Older people who received transfusions of young blood plasma have shown improvements in biomarkers related to cancer, Alzheimer’s disease and heart disease. Since August 2016, Ambrosia has been transfusing people aged 35 and older with plasma – the liquid component of blood – taken from people aged between 16 and 25. So far, 70 people have been treated, all of whom paid Ambrosia to be included in the study.

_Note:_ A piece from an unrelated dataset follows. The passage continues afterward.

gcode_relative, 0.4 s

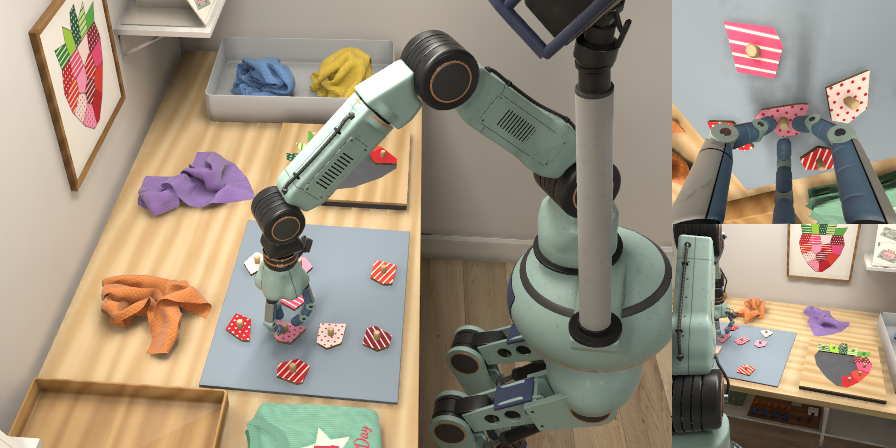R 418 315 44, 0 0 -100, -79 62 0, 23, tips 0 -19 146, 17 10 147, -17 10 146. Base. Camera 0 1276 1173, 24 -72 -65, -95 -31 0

The first results come from blood tests conducted before and a month after plasma treatment, and imply young blood transfusions may reduce the risk of several major diseases associated with ageing.

None of the people in the study had cancer at the time of treatment, however the Ambrosia team looked at the levels of certain proteins called carcinoembryonic antigens. These chemicals are found in the blood of healthy people at low concentrations, but in larger amounts these antigens can be a sign of having cancer. The team detected that the levels of carcinoembryonic antigens fell by around 20 per cent in the blood of people who received the treatment. However, there was no control group or placebo treatment in the study, and it isn’t clear whether a 20 per cent reduction in these proteins is likely to affect someone’s chances of developing cancer.

The team also saw a 10 per cent fall in blood cholesterol levels. “That was a surprise.” This may help explain why a study by a different company last year found that heart health improved in old mice that were given blood from human teenagers. They also report a 20 per cent fall in the level of amyloids – a type of protein that forms sticky plaques in the brains of people with Alzheimer’s disease. One participant, a 55-year-old man with early onset Alzheimer’s, began to show improvements after one plasma treatment, and his doctors decided he could be allowed to drive a car again. An older woman with more advanced Alzheimer’s is reportedly showing slow improvements, but her results have not been as dramatic.